My fellowship at the Cullman Center involved a great deal of research and writing, trying to piece together not only my own family story, but a bigger story of a general experience of these women who worked so hard and sent back money, faithfully, to support their families at home. That money kept the country afloat for several difficult decades, but I’ve a feeling those emigrants might have got scant thanks, certainly officially, for their generosity.

Being able to concentrate so specifically on a single project and to draw on the extraordinary resources of NYPL has been a wonderful experience – I feel very lucky to have had this opportunity, and while I hate to have to give it up, I’m grateful I had it at all.

Do you have plans to return to New York?

I’m not sure I know anyone who doesn’t! Unspecified as yet, but if you told me I’d never be back, you might make me cry.

Tell us something about your life and career.

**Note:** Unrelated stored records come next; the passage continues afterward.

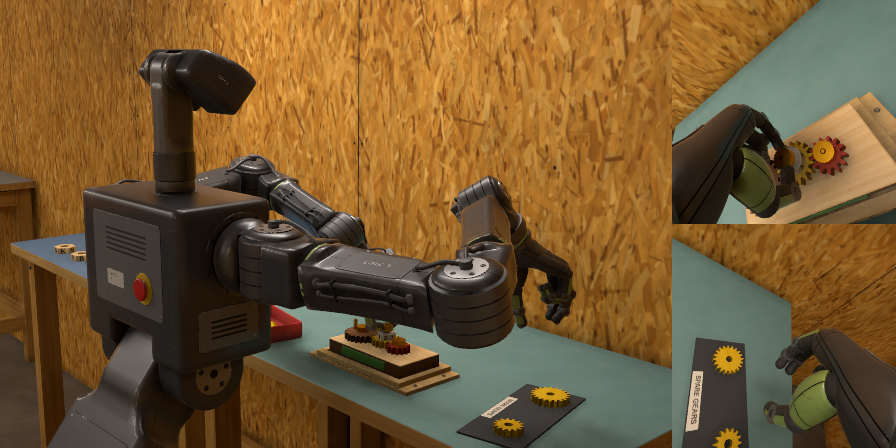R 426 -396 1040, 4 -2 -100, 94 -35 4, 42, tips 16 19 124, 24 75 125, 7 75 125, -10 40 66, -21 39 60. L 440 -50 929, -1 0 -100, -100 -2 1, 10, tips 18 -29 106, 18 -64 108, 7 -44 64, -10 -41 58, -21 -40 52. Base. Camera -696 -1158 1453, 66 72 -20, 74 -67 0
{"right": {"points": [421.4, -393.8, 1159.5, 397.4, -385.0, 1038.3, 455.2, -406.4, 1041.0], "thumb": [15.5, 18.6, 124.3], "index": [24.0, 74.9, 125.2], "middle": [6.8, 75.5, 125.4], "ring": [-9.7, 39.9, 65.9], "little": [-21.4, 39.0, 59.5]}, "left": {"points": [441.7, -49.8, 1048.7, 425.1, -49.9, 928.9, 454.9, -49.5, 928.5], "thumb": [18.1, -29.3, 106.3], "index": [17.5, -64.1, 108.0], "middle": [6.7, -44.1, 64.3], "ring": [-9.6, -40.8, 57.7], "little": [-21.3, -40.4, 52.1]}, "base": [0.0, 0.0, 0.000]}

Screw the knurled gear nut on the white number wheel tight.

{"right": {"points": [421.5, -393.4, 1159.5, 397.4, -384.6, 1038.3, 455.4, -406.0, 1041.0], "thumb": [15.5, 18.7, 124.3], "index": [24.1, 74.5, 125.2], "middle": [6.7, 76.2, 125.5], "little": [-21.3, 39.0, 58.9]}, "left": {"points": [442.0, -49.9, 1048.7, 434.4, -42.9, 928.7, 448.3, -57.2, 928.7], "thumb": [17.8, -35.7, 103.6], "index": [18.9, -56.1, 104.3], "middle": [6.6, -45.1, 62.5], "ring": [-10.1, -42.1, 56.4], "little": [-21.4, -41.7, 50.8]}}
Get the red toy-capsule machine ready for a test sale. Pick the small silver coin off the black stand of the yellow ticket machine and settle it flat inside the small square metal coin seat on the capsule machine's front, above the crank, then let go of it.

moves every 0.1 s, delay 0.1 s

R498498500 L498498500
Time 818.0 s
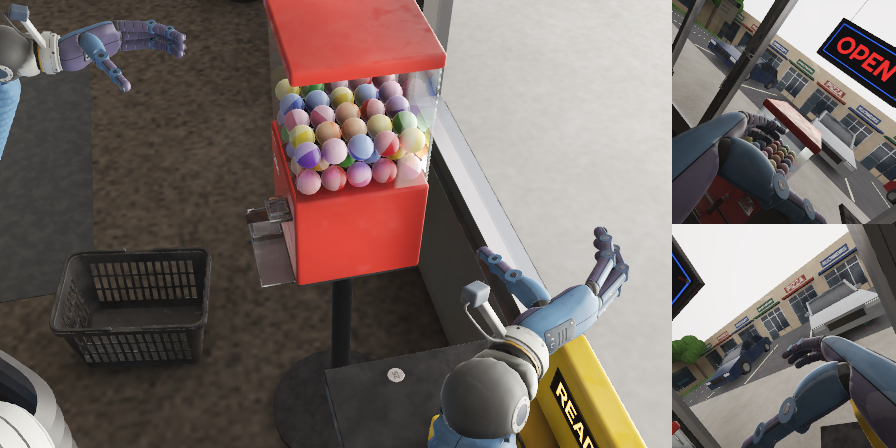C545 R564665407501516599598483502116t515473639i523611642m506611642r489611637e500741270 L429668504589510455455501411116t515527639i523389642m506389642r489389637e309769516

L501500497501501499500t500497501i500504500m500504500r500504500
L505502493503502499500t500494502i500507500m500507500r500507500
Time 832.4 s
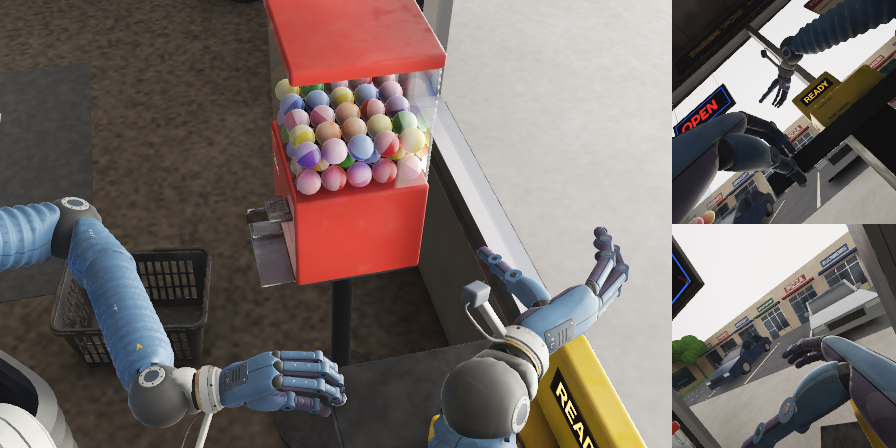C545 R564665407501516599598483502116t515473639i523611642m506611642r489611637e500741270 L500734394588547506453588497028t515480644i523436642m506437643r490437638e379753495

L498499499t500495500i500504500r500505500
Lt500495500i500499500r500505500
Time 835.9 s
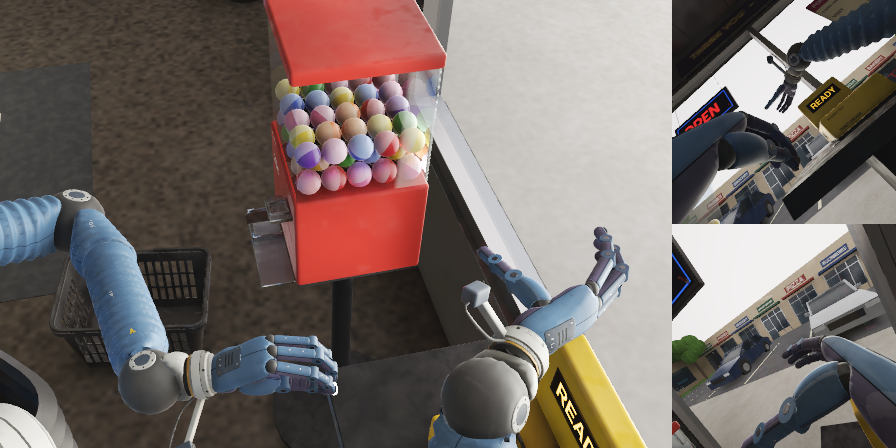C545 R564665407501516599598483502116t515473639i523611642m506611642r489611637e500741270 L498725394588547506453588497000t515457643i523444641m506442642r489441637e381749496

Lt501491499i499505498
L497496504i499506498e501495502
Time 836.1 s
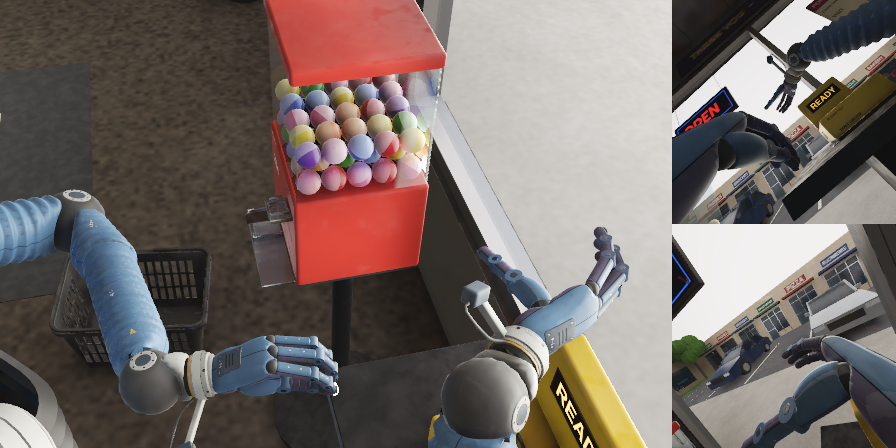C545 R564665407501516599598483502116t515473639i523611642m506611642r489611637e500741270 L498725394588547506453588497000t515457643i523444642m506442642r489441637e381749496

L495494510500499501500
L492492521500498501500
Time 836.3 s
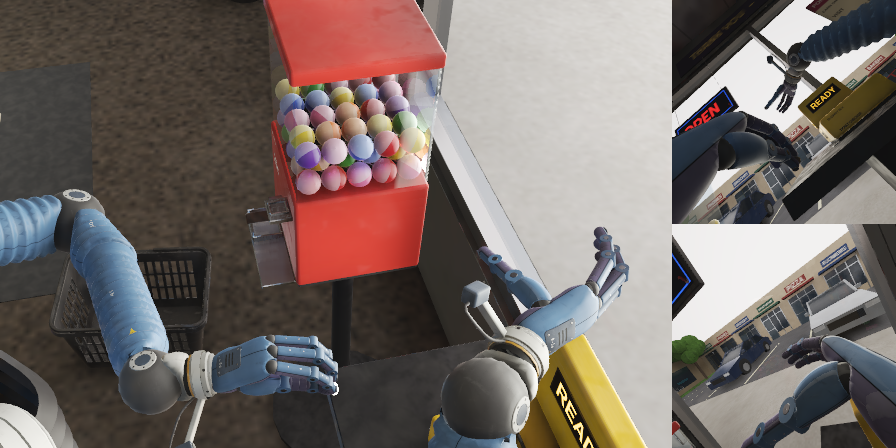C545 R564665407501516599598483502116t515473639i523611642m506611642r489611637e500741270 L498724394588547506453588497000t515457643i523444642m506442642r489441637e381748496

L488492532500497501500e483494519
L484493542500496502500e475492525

I’m a poet, with 10 books published with the Gallery Press in Ireland, including seven poetry collections, a translation of Eibhlín Dubh Ní Chonaill’s classic 18th-century Irish poem, “Lament for Art O’Leary,” and a book-length personal essay about art frames, middleness and growing older, “Four Sides Full.”

In addition to writing poems, I’ve had all sorts of jobs: I’ve worked as a shop assistant, secretary, waitress, curator, editor, film archivist and teacher. I’m currently a Senior Lecturer in poetry at the University of Manchester in the U.K., where I do my best to encourage students to read poems carefully, write them boldly and edit them minutely.

I’ve a new book of poems, “Double Negative,” coming out in Ireland in June: like all poets with a new book of poems, I’m convinced this will be the one to make me rich beyond my wildest dreams -- which may help with those plans to return to New York. Failing that, I hope for some new readers, and for those who’ve kept with me over the past 25 years of publishing to keep with me a while more.

Will you be returning to your usual routine?

I’d be sorry if I did. What I’d really like is to smuggle some of the time and attention I’ve been able to dedicate to my writing over the term of the Cullman Fellowship back into that usual routine so it becomes, well, a bit more unusual. I feel I have a few more books in me and I’d like to make them as good as I possibly can. For them to be good, they’ll need to be surprising, at least to me. So that’s what I want to do: I want to go home and surprise myself. And try not to miss this New York whirligig too much, with all its wild color and flash!